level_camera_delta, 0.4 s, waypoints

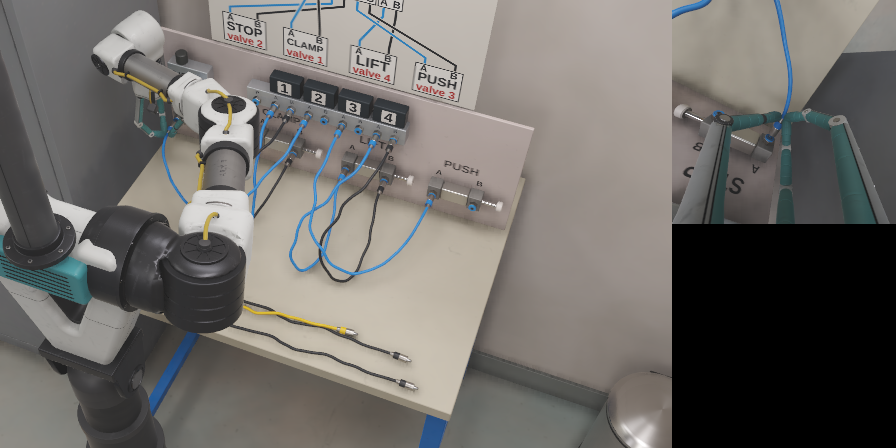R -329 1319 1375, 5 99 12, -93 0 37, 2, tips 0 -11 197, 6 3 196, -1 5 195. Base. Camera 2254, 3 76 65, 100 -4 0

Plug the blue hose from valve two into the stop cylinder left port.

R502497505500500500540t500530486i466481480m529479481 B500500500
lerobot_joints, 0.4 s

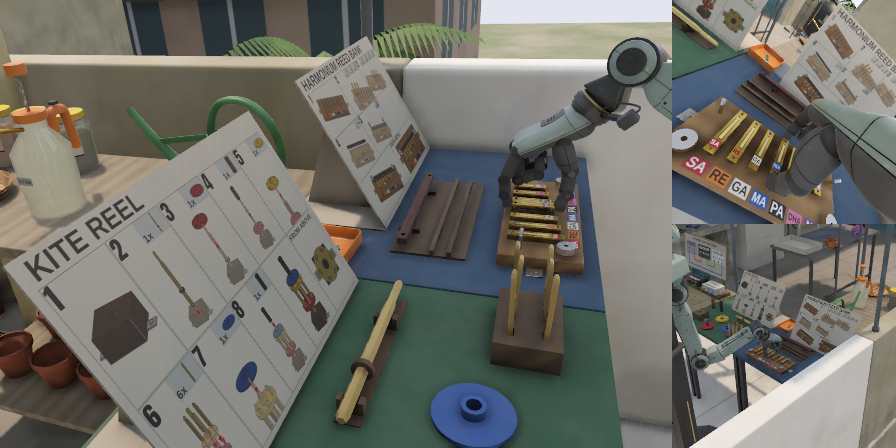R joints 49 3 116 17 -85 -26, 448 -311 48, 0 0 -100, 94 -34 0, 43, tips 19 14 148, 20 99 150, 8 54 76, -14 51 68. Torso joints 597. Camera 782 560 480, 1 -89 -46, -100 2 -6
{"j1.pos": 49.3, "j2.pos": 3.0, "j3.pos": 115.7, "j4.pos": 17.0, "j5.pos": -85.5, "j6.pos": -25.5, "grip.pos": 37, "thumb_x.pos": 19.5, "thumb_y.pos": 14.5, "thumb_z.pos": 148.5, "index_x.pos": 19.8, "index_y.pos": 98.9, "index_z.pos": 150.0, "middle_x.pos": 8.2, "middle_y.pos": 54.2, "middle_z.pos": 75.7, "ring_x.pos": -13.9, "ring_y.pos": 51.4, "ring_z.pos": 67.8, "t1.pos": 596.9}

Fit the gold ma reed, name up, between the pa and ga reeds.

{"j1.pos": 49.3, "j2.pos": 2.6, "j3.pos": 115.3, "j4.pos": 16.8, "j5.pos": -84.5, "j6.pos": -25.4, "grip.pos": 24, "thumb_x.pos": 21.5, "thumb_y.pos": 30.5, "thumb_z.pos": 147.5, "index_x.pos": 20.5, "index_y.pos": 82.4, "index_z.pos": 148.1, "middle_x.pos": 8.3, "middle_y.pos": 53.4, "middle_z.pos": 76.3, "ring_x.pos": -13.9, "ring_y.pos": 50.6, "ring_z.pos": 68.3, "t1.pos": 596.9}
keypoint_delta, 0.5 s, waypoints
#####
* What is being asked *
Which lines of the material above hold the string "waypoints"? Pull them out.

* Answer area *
level_camera_delta, 0.4 s, waypoints
keypoint_delta, 0.5 s, waypoints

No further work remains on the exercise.